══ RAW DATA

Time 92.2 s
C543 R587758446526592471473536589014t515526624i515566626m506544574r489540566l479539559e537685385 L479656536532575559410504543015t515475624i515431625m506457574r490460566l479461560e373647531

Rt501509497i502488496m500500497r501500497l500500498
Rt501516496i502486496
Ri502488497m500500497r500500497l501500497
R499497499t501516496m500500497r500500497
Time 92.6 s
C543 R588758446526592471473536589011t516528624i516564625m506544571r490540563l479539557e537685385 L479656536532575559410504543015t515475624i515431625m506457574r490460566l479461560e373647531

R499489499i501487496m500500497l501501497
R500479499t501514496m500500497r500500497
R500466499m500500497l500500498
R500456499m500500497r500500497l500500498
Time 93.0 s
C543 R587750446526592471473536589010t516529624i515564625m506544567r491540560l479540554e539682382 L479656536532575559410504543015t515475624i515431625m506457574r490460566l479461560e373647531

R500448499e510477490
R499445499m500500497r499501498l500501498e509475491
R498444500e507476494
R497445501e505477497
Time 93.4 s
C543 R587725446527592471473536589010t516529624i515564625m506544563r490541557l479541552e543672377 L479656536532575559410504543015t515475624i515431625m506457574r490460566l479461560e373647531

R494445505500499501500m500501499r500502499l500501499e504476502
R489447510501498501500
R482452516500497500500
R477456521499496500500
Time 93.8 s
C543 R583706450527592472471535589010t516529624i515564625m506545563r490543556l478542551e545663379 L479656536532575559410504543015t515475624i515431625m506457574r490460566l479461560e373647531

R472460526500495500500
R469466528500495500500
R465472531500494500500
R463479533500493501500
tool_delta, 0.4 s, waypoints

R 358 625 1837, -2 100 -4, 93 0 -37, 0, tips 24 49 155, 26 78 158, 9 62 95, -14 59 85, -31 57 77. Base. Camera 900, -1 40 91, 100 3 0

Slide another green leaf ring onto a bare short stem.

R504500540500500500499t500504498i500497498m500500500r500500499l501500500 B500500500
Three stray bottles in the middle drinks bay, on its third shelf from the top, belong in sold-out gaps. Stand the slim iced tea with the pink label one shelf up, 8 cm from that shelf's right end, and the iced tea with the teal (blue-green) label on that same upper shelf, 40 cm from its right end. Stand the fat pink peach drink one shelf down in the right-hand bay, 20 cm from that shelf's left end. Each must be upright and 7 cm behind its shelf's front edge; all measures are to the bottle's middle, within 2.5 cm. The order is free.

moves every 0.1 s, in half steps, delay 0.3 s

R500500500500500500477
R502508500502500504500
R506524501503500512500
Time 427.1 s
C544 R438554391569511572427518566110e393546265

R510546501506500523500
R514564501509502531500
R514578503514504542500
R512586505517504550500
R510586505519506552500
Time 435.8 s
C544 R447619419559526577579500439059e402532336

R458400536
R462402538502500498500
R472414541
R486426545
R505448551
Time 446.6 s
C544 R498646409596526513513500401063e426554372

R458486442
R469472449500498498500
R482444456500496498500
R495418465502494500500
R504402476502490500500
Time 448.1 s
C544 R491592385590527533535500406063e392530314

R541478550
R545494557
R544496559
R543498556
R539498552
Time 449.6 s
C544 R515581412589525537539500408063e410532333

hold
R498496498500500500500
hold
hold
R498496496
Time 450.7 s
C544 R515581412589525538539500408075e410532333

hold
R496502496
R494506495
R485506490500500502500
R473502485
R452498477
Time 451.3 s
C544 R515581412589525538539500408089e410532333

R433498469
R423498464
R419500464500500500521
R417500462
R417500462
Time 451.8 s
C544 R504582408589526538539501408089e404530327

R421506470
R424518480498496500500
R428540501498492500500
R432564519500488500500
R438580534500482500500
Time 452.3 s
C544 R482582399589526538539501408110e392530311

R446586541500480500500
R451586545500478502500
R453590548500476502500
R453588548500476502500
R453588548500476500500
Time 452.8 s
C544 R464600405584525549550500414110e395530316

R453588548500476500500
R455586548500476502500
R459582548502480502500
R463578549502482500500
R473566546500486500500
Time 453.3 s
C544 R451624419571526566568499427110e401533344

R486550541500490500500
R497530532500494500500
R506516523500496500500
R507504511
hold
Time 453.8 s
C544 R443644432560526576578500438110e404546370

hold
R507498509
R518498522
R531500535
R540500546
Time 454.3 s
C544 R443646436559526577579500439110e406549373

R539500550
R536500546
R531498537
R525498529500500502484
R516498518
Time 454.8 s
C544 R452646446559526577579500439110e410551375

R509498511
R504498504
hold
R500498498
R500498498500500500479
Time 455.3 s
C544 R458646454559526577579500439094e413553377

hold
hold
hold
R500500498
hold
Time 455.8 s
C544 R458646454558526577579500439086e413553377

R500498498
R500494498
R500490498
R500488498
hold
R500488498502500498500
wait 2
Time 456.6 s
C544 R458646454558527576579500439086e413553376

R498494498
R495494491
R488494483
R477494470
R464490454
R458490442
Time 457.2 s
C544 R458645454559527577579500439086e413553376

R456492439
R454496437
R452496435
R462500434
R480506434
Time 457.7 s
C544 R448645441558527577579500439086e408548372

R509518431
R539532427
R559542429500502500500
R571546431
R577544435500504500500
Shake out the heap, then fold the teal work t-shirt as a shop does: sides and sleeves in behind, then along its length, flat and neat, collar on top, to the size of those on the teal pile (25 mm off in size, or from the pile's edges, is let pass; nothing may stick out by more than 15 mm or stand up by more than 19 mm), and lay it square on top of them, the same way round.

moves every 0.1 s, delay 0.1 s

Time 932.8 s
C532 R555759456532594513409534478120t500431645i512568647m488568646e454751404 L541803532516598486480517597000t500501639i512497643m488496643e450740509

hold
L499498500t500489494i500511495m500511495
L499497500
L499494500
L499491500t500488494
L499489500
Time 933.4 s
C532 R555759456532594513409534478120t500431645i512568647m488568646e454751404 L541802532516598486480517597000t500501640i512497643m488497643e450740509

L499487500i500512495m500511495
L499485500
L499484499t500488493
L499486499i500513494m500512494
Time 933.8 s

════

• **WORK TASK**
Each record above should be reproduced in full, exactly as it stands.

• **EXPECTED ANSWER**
Time 92.2 s
C543 R587758446526592471473536589014t515526624i515566626m506544574r489540566l479539559e537685385 L479656536532575559410504543015t515475624i515431625m506457574r490460566l479461560e373647531

Rt501509497i502488496m500500497r501500497l500500498
Rt501516496i502486496
Ri502488497m500500497r500500497l501500497
R499497499t501516496m500500497r500500497
Time 92.6 s
C543 R588758446526592471473536589011t516528624i516564625m506544571r490540563l479539557e537685385 L479656536532575559410504543015t515475624i515431625m506457574r490460566l479461560e373647531

R499489499i501487496m500500497l501501497
R500479499t501514496m500500497r500500497
R500466499m500500497l500500498
R500456499m500500497r500500497l500500498
Time 93.0 s
C543 R587750446526592471473536589010t516529624i515564625m506544567r491540560l479540554e539682382 L479656536532575559410504543015t515475624i515431625m506457574r490460566l479461560e373647531

R500448499e510477490
R499445499m500500497r499501498l500501498e509475491
R498444500e507476494
R497445501e505477497
Time 93.4 s
C543 R587725446527592471473536589010t516529624i515564625m506544563r490541557l479541552e543672377 L479656536532575559410504543015t515475624i515431625m506457574r490460566l479461560e373647531

R494445505500499501500m500501499r500502499l500501499e504476502
R489447510501498501500
R482452516500497500500
R477456521499496500500
Time 93.8 s
C543 R583706450527592472471535589010t516529624i515564625m506545563r490543556l478542551e545663379 L479656536532575559410504543015t515475624i515431625m506457574r490460566l479461560e373647531

R472460526500495500500
R469466528500495500500
R465472531500494500500
R463479533500493501500
tool_delta, 0.4 s, waypoints

R 358 625 1837, -2 100 -4, 93 0 -37, 0, tips 24 49 155, 26 78 158, 9 62 95, -14 59 85, -31 57 77. Base. Camera 900, -1 40 91, 100 3 0

Slide another green leaf ring onto a bare short stem.

R504500540500500500499t500504498i500497498m500500500r500500499l501500500 B500500500
Three stray bottles in the middle drinks bay, on its third shelf from the top, belong in sold-out gaps. Stand the slim iced tea with the pink label one shelf up, 8 cm from that shelf's right end, and the iced tea with the teal (blue-green) label on that same upper shelf, 40 cm from its right end. Stand the fat pink peach drink one shelf down in the right-hand bay, 20 cm from that shelf's left end. Each must be upright and 7 cm behind its shelf's front edge; all measures are to the bottle's middle, within 2.5 cm. The order is free.

moves every 0.1 s, in half steps, delay 0.3 s

R500500500500500500477
R502508500502500504500
R506524501503500512500
Time 427.1 s
C544 R438554391569511572427518566110e393546265

R510546501506500523500
R514564501509502531500
R514578503514504542500
R512586505517504550500
R510586505519506552500
Time 435.8 s
C544 R447619419559526577579500439059e402532336

R458400536
R462402538502500498500
R472414541
R486426545
R505448551
Time 446.6 s
C544 R498646409596526513513500401063e426554372

R458486442
R469472449500498498500
R482444456500496498500
R495418465502494500500
R504402476502490500500
Time 448.1 s
C544 R491592385590527533535500406063e392530314

R541478550
R545494557
R544496559
R543498556
R539498552
Time 449.6 s
C544 R515581412589525537539500408063e410532333

hold
R498496498500500500500
hold
hold
R498496496
Time 450.7 s
C544 R515581412589525538539500408075e410532333

hold
R496502496
R494506495
R485506490500500502500
R473502485
R452498477
Time 451.3 s
C544 R515581412589525538539500408089e410532333

R433498469
R423498464
R419500464500500500521
R417500462
R417500462
Time 451.8 s
C544 R504582408589526538539501408089e404530327

R421506470
R424518480498496500500
R428540501498492500500
R432564519500488500500
R438580534500482500500
Time 452.3 s
C544 R482582399589526538539501408110e392530311

R446586541500480500500
R451586545500478502500
R453590548500476502500
R453588548500476502500
R453588548500476500500
Time 452.8 s
C544 R464600405584525549550500414110e395530316

R453588548500476500500
R455586548500476502500
R459582548502480502500
R463578549502482500500
R473566546500486500500
Time 453.3 s
C544 R451624419571526566568499427110e401533344

R486550541500490500500
R497530532500494500500
R506516523500496500500
R507504511
hold
Time 453.8 s
C544 R443644432560526576578500438110e404546370

hold
R507498509
R518498522
R531500535
R540500546
Time 454.3 s
C544 R443646436559526577579500439110e406549373

R539500550
R536500546
R531498537
R525498529500500502484
R516498518
Time 454.8 s
C544 R452646446559526577579500439110e410551375

R509498511
R504498504
hold
R500498498
R500498498500500500479
Time 455.3 s
C544 R458646454559526577579500439094e413553377

hold
hold
hold
R500500498
hold
Time 455.8 s
C544 R458646454558526577579500439086e413553377

R500498498
R500494498
R500490498
R500488498
hold
R500488498502500498500
wait 2
Time 456.6 s
C544 R458646454558527576579500439086e413553376

R498494498
R495494491
R488494483
R477494470
R464490454
R458490442
Time 457.2 s
C544 R458645454559527577579500439086e413553376

R456492439
R454496437
R452496435
R462500434
R480506434
Time 457.7 s
C544 R448645441558527577579500439086e408548372

R509518431
R539532427
R559542429500502500500
R571546431
R577544435500504500500
Shake out the heap, then fold the teal work t-shirt as a shop does: sides and sleeves in behind, then along its length, flat and neat, collar on top, to the size of those on the teal pile (25 mm off in size, or from the pile's edges, is let pass; nothing may stick out by more than 15 mm or stand up by more than 19 mm), and lay it square on top of them, the same way round.

moves every 0.1 s, delay 0.1 s

Time 932.8 s
C532 R555759456532594513409534478120t500431645i512568647m488568646e454751404 L541803532516598486480517597000t500501639i512497643m488496643e450740509

hold
L499498500t500489494i500511495m500511495
L499497500
L499494500
L499491500t500488494
L499489500
Time 933.4 s
C532 R555759456532594513409534478120t500431645i512568647m488568646e454751404 L541802532516598486480517597000t500501640i512497643m488497643e450740509

L499487500i500512495m500511495
L499485500
L499484499t500488493
L499486499i500513494m500512494
Time 933.8 s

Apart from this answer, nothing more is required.